民放ローカル局の現在地と存在意義とは? TVerと共存していく道のりを考える @メ環研の部屋

テレビをとりまく環境は、TVerなどの見逃し配信の普及によってますます大きな変化の波にさらされています。なかでも、影響を受けていると言われているのがローカル局(地方テレビ局)です。ローカル局は、都市圏のテレビ局が制作した番組を地元住民にも見られるようにすることが大きな役割の一つでもあります。TVerを通して、好きな場所・好きなタイミングで全国の番組を見られるようになった今、ローカル局のメディアとしての存在意義とは何なのでしょうか?

今回のメ環研の部屋ではローカル局に焦点を当て、大きな変化の波の中で今後求められることを探っていきました。ゲストスピーカーはウェブメディア『ビジネス+IT』にて「ローカル局がTVerにない価値を作るための課題」「生き残り策」「再編と統廃合」をテーマにローカル局の現在地と本音を取材したライターの稲田豊史さん、そしてTVer取締役の須賀久彌さん。モデレーターはメディア環境研究所の森永真弓上席研究員です。

稲田豊史
ライター・編集者
1997年、映像配給会社ギャガ・コミュニケーションズ(現ギャガ)に入社。その後、キネマ旬報社でDVD業界誌編集長、書籍編集者を経て2013年に独立。著書に『映画を早送りで観る人たち ファスト映画・ネタバレ――コンテンツ消費の現在形』(光文社)、『ぼくたちの離婚』(角川新書)、『「こち亀」社会論 超一級の文化史料を読み解く』(イースト・プレス)、『ポテトチップスと日本人 人生に寄り添う国民食の誕生』(朝日新書)など。「現代ビジネス」「ビジネス+IT」「DVD&動画配信でーた」「クイック・ジャパン ウェブ」などで執筆。
須賀久彌
TVer取締役 事業戦略担当
1996年、株式会社電通入社。データ放送事業、放送局担当などを経て、2006年に株式会社TVerの前身となる株式会社プレゼントキャストに出向。2008年代表取締役社長に就任。TVerの立ち上げに携わる。2018年電通へ帰任後、2020年に再出向して現職。
森永上席研究員
森永真弓
博報堂DYメディアパートナーズ メディア環境研究所 上席研究員
通信会社を経て博報堂に入社し現在に至る。コンテンツやコミュニケーションの名脇役としてのデジタル活用を構想構築する裏方請負人。テクノロジー、ネットヘビーユーザー、オタク文化研究などをテーマにしたメディア出演や執筆活動も行っている。自称「なけなしの精神力でコミュ障を打開する引きこもらない方のオタク」。WOMマーケティング協議会理事。著作に『欲望で捉えるデジタルマーケティング史』『グルメサイトで★★★(ホシ3つ)の店は、本当に美味しいのか(共著)』がある。

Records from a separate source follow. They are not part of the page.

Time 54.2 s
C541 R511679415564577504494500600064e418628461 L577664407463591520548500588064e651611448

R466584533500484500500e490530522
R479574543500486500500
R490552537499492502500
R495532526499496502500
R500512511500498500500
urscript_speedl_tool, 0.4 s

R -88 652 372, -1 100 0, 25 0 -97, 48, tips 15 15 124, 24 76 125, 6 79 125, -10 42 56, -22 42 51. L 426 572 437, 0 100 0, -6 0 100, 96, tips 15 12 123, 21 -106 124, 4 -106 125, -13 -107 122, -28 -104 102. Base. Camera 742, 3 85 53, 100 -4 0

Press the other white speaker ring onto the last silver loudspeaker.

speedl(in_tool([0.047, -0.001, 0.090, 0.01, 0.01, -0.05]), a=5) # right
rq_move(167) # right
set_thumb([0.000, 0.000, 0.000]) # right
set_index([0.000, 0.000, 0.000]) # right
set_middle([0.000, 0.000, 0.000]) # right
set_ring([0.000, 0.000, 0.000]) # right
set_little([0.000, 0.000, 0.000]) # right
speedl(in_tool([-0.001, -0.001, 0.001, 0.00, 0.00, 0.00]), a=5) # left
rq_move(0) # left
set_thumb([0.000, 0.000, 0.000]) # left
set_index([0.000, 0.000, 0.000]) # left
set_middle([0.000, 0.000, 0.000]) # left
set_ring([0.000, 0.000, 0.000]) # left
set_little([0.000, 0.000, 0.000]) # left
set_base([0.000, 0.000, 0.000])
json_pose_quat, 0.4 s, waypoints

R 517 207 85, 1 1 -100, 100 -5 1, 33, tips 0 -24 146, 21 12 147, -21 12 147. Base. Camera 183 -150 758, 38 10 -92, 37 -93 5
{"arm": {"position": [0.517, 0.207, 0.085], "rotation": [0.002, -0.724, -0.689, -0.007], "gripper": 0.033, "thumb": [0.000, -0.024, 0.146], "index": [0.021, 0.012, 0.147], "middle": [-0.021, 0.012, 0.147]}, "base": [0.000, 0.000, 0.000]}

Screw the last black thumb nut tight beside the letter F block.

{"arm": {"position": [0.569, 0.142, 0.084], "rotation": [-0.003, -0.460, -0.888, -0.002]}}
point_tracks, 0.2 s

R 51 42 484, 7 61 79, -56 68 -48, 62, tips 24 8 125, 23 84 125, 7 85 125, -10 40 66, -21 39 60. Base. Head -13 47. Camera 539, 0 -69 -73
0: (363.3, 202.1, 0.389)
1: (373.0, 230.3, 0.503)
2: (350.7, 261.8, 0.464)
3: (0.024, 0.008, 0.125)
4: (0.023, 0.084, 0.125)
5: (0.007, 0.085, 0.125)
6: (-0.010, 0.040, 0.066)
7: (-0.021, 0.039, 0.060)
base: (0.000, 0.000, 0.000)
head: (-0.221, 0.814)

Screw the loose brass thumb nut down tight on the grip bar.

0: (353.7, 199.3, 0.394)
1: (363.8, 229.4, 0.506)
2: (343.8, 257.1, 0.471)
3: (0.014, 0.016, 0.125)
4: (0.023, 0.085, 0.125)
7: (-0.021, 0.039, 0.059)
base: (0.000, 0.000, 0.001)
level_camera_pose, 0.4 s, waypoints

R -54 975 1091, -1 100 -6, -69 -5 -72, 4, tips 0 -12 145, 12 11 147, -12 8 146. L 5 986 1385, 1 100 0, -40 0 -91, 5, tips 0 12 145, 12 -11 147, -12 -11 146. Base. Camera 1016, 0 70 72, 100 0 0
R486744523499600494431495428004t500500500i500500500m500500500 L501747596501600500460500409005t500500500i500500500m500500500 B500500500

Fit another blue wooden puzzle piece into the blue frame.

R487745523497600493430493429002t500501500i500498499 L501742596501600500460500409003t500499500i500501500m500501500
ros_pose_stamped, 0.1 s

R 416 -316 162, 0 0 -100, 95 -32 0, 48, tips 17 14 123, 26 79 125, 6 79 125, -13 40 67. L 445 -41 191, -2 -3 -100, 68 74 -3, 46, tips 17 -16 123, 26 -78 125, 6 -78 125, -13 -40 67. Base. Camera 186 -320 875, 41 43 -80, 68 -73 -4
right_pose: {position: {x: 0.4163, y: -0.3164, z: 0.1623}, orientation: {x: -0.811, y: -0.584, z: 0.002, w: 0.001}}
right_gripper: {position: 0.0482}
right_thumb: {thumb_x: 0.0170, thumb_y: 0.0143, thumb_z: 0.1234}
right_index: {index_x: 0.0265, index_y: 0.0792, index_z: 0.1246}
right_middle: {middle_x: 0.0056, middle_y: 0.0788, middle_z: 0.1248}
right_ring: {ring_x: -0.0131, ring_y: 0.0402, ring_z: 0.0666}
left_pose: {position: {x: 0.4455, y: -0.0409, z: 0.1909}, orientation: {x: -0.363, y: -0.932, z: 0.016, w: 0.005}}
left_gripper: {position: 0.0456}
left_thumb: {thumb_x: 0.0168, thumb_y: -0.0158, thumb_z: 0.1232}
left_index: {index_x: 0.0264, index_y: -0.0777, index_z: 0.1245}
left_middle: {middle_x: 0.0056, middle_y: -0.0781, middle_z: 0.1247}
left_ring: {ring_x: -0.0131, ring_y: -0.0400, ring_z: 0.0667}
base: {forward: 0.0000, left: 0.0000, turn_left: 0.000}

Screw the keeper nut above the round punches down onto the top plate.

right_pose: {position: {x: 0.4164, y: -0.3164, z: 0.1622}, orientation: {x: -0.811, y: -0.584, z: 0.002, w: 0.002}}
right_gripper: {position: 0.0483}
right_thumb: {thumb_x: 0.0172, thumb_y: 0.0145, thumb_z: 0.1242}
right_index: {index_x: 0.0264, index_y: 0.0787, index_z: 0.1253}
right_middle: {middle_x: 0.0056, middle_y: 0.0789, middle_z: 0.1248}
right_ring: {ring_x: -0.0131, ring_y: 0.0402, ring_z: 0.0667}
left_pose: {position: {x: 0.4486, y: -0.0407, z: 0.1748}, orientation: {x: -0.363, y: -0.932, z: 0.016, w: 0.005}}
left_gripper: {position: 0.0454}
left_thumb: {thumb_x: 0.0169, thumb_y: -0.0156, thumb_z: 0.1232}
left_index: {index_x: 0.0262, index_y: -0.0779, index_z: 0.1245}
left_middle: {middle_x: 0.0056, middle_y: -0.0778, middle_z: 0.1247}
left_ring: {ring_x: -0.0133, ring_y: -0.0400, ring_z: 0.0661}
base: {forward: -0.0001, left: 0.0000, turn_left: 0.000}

視聴態度が正反対。TVerとローカル局の相性は悪い?

森永上席研究員(以下、森永):稲田さんは、映画や漫画など、カルチャー系をテーマにした著作が多いというイメージがあります。なぜ、ローカル局、しかもコンテンツではなくビジネスを取材しようと思ったのですか?

稲田豊史のコンテンツビジネス疑問氷解(ビジネス+IT 会員限定記事):
地方局は「オワコン」か? “TVerにない価値”を作るための課題整理
ローカル局は「自分たちの魅力」をわかっていない? 超具体的な生き残り策とは
地方局の行末を決めるのは「この要素」、再編・統廃合が困難なワケ

稲田豊史さん(以下、稲田):以前に、TVerが好調な理由についての記事を2本書いたんですが、関係者取材の中で「地方の視聴者がキー局の番組をTVerで見るようになって、相対的にローカル局の番組が見られなくなるのではないか、広告が取れなくなっているんじゃないか」という話が出てきました。それで、「ローカル局の現状を掘ったら面白いのではないか?」という話になったのがきっかけです。

森永:実際にローカル局を取材し終わってどういう感想を持ちましたか?

稲田:僕は愛知県出身ですが、取材する前は、もしメジャーなキー局番組をTVerで全部見られるなら、ローカル局の番組を見る理由は「好きなタレントさんが出ている」以外に何があるのかと疑問に思っていたんです。ローカル局の存在意義ってなんだろう、と。 でも、実際に取材すると生き残り策のヒントが見えたり、TVerを敵視せず一緒にやっていきたいという意見もあったりして、単純化して考えすぎていた自分を恥じました(笑)。

森永:ある種対立構造として語られやすい立場であるTVerの須賀さんは、稲田さんの記事を読んでどう感じましたか?

須賀久彌さん(以下、須賀):すごくよく取材されていると思いました。総務省の会議でもある放送局の方が「オンデマンドであるTVerとローカル局のコンテンツの相性はよくない」と話していたんです。それは単に埋もれるかどうかではなく、「そもそもTVerとローカル局のコンテンツでは視聴態度が異なるのではないか」という指摘でした。

森永:メ環研でも、家にいる時はテレビがつけっぱなしで、受動的な視聴スタイルの場合には「キー局制作の人気番組が流れた後、地方局の情報番組が流れる」とそのまま見てもらえることがローカル局の強みの一つだよね、という話になります。一方で、「特定の見たい番組の時間だけテレビをつける」という能動的な「わざわざ視聴」となると厳しいという話が出ています。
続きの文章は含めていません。